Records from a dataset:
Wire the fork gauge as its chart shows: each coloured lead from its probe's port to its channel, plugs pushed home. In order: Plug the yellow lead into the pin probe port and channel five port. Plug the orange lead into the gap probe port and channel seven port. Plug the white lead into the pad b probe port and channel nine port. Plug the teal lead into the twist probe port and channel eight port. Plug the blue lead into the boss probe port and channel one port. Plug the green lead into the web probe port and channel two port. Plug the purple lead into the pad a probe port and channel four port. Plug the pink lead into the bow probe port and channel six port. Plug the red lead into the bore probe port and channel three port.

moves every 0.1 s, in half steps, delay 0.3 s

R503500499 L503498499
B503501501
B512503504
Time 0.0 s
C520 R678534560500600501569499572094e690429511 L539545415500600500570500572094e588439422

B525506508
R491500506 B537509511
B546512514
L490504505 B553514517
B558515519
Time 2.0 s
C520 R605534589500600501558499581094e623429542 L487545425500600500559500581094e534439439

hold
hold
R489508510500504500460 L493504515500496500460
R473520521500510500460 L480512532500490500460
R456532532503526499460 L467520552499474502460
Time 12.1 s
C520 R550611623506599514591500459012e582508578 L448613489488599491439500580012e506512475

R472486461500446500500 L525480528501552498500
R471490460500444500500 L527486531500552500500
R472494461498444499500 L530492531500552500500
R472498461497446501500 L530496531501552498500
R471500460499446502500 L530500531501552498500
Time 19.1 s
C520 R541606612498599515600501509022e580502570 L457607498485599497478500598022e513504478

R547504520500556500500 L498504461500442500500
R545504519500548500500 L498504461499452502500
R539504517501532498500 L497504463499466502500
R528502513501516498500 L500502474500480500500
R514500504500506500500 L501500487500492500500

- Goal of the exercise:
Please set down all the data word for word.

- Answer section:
Wire the fork gauge as its chart shows: each coloured lead from its probe's port to its channel, plugs pushed home. In order: Plug the yellow lead into the pin probe port and channel five port. Plug the orange lead into the gap probe port and channel seven port. Plug the white lead into the pad b probe port and channel nine port. Plug the teal lead into the twist probe port and channel eight port. Plug the blue lead into the boss probe port and channel one port. Plug the green lead into the web probe port and channel two port. Plug the purple lead into the pad a probe port and channel four port. Plug the pink lead into the bow probe port and channel six port. Plug the red lead into the bore probe port and channel three port.

moves every 0.1 s, in half steps, delay 0.3 s

R503500499 L503498499
B503501501
B512503504
Time 0.0 s
C520 R678534560500600501569499572094e690429511 L539545415500600500570500572094e588439422

B525506508
R491500506 B537509511
B546512514
L490504505 B553514517
B558515519
Time 2.0 s
C520 R605534589500600501558499581094e623429542 L487545425500600500559500581094e534439439

hold
hold
R489508510500504500460 L493504515500496500460
R473520521500510500460 L480512532500490500460
R456532532503526499460 L467520552499474502460
Time 12.1 s
C520 R550611623506599514591500459012e582508578 L448613489488599491439500580012e506512475

R472486461500446500500 L525480528501552498500
R471490460500444500500 L527486531500552500500
R472494461498444499500 L530492531500552500500
R472498461497446501500 L530496531501552498500
R471500460499446502500 L530500531501552498500
Time 19.1 s
C520 R541606612498599515600501509022e580502570 L457607498485599497478500598022e513504478

R547504520500556500500 L498504461500442500500
R545504519500548500500 L498504461499452502500
R539504517501532498500 L497504463499466502500
R528502513501516498500 L500502474500480500500
R514500504500506500500 L501500487500492500500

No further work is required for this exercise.